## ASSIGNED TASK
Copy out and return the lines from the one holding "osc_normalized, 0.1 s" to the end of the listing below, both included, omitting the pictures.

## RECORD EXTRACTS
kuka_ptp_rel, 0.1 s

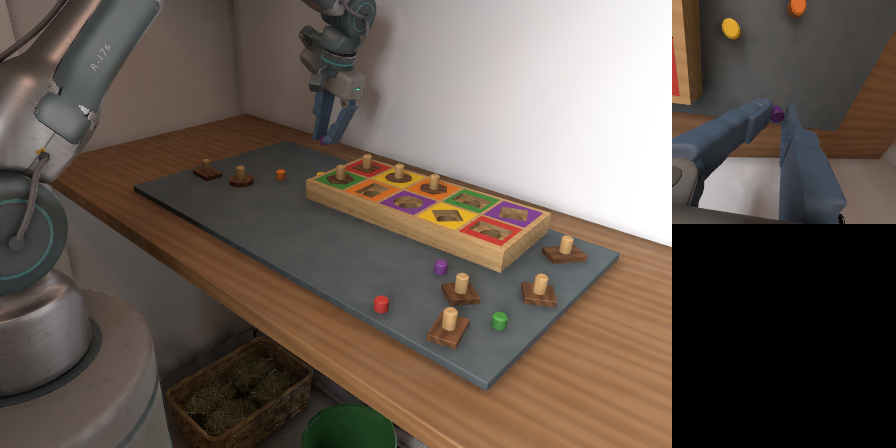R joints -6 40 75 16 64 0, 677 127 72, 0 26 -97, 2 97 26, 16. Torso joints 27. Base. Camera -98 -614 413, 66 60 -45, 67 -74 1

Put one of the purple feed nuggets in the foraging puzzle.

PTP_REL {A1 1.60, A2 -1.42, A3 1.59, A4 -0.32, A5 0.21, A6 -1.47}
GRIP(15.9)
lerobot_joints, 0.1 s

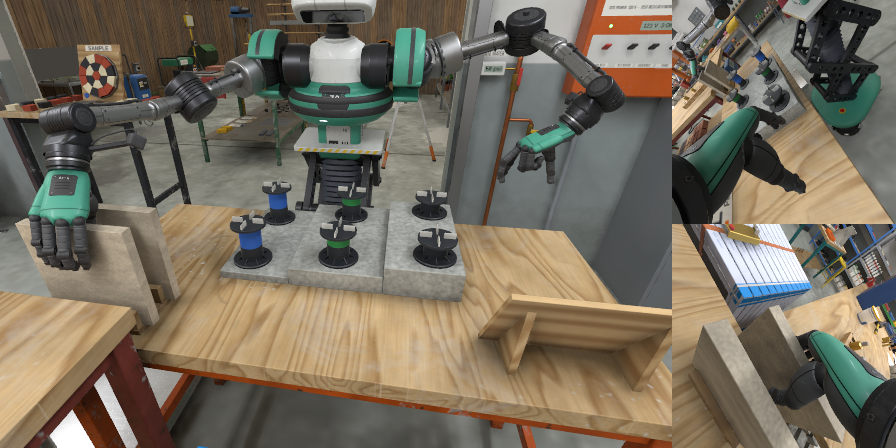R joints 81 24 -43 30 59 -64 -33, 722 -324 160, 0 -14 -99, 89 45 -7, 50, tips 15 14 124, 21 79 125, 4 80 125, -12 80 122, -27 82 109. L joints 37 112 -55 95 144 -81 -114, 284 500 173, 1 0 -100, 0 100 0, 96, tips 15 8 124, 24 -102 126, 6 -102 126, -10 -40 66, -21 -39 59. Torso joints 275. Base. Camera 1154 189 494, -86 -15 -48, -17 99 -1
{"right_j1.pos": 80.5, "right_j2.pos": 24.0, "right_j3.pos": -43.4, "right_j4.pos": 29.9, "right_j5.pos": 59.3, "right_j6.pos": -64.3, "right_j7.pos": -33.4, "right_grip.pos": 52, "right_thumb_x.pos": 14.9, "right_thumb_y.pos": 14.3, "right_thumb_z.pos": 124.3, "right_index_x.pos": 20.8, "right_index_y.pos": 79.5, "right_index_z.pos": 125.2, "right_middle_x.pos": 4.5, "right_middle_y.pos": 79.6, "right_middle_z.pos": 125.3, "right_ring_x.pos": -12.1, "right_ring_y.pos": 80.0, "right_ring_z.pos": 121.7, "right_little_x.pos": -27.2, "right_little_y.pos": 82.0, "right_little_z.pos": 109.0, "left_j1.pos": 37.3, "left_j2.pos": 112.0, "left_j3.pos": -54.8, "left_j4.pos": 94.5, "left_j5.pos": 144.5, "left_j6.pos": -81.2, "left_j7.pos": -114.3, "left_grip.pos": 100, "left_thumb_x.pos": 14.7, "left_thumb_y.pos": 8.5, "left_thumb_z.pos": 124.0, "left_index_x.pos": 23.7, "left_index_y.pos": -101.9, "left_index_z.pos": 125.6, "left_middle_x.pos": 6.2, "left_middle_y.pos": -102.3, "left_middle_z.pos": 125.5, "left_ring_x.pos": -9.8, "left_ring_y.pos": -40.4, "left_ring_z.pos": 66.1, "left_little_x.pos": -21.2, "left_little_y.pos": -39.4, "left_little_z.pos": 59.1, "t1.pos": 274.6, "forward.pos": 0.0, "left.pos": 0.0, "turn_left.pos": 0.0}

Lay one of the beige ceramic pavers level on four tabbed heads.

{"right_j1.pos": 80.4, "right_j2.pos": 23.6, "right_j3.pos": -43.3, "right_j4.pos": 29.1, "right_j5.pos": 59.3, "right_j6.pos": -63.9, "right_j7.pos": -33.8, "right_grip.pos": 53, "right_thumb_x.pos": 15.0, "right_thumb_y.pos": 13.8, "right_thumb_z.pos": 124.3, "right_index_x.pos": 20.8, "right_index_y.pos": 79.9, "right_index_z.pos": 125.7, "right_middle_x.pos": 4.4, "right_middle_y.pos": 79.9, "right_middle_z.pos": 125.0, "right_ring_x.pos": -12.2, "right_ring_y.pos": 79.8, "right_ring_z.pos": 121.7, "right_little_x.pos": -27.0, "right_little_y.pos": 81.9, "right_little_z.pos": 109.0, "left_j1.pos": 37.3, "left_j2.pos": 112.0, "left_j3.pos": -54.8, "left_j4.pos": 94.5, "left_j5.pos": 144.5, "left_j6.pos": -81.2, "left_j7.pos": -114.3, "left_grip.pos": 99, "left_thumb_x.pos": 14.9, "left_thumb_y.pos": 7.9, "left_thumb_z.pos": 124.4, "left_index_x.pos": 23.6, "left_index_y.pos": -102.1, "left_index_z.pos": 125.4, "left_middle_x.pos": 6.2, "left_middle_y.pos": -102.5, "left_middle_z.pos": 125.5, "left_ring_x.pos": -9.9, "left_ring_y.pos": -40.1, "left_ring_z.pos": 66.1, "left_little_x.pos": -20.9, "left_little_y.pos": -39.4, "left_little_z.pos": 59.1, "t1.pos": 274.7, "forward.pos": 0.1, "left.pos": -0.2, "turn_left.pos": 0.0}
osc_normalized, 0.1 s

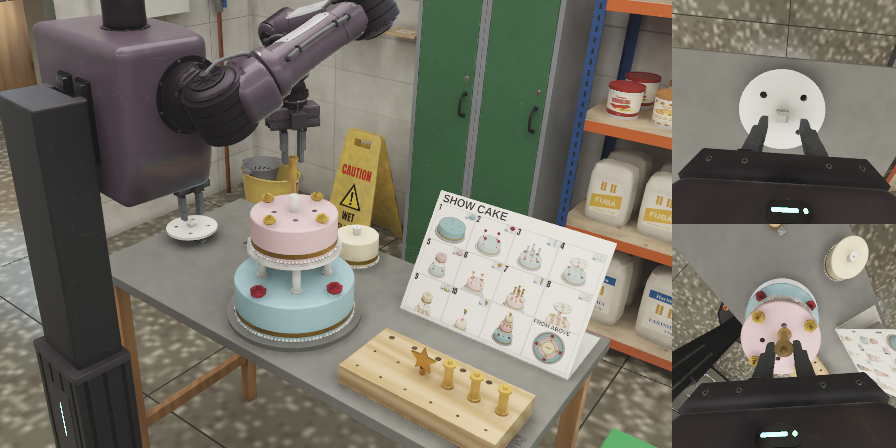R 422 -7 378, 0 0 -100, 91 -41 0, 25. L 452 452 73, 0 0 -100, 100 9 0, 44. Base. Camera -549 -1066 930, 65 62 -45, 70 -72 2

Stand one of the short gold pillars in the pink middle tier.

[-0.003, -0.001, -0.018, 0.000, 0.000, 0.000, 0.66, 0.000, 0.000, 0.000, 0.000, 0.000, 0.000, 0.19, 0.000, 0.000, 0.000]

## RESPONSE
osc_normalized, 0.1 s

R 422 -7 378, 0 0 -100, 91 -41 0, 25. L 452 452 73, 0 0 -100, 100 9 0, 44. Base. Camera -549 -1066 930, 65 62 -45, 70 -72 2

Stand one of the short gold pillars in the pink middle tier.

[-0.003, -0.001, -0.018, 0.000, 0.000, 0.000, 0.66, 0.000, 0.000, 0.000, 0.000, 0.000, 0.000, 0.19, 0.000, 0.000, 0.000]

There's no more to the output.